Metastable Intermolecular Composites (MIC’s) are a relatively new class of reactive materials which, through the incorporation of nanoscale metallic fuel and oxidizer, have exhibited multiple orders of magnitude improvement in reactivity. Although considerable research has been undertaken, their reaction mechanism is still poorly understood, primarily due to the complex interplay between chemical, fluid mechanic and thermodynamic processes that happen rapidly at nanoscale. For my dissertation, I have attempted to tackle this problem by employing controlled nanomaterial synthesis routes and optical diagnostics to identify the dominant underlying mechanisms. I begin my investigation by examining the nature of metal nanoparticle combustion wherein, I employed laser ablation to generate size- controlled aggregates of titanium and zirconium nanoparticles and studied their

combustion behavior in a hot oxidizing environment. The experiments revealed the dominant role of rapid nanoparticle coalescence, before significant reaction could occur, resulting in a drastic loss of nanostructure. The large-scale effects of sintering on MIC combustion was explored through a forensic analysis of reaction products. Electron microscopy was employed to evaluate the product particle size distributions and focused ion beam milling was used to expose the interior composition of the product particles. The experiments established the predominance of condensed phase reaction at nanoscale and the interior composition revealed the poor extent of reaction due to rapid reactant coalescence before attaining completion.

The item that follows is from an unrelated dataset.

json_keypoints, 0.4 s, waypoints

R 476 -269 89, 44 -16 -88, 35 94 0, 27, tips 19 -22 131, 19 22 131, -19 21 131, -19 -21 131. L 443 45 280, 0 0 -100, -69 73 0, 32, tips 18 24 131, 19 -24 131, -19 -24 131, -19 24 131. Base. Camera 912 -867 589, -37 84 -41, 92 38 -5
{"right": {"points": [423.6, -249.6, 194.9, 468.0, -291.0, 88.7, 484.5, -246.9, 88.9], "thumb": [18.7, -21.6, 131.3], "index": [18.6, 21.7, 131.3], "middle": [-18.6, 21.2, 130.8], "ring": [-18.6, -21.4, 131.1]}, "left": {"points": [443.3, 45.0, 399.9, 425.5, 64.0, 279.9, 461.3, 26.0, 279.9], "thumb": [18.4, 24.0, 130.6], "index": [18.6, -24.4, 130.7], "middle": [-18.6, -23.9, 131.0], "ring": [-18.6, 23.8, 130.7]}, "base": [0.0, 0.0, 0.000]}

In light of such limitations, the final part of my dissertation proposes a solution to counteract rapid, premature coalescence through the synthesis of smart nanocomposites containing gas generating (GG) polymers. The GG acts as a binder as well as a dispersant, which disintegrates the composite into smaller clusters prior to ignition, thereby avoiding large scale loss of nanostructure. High speed optical diagnostics including an emission spectrometer and a high-speed color camera pyrometer were developed to quantify the enhanced combustion characteristics which indicate an order of magnitude improvement in reactivity over counterparts using commercial nanomaterials. Moreover, thermal pretreatment as a possible bulk processing strategy to improve nanoaluminum reactivity in a MIC is examined, where a 1000% increase in reactivity was observed compared to the untreated case. Finally, composites of nanoaluminum and reactive fluoropolymers (PVDF) are examined as a possible candidate for energetic material additive manufacturing (EMAM) and its viability is demonstrated by 3D printing and characterizing reactive multilayer films.